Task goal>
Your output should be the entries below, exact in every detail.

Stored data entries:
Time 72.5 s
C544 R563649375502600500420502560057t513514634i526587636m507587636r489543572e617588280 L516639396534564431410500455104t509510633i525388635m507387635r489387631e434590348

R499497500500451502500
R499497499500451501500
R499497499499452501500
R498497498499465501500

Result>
Time 72.5 s
C544 R563649375502600500420502560057t513514634i526587636m507587636r489543572e617588280 L516639396534564431410500455104t509510633i525388635m507387635r489387631e434590348

R499497500500451502500
R499497499500451501500
R499497499499452501500
R498497498499465501500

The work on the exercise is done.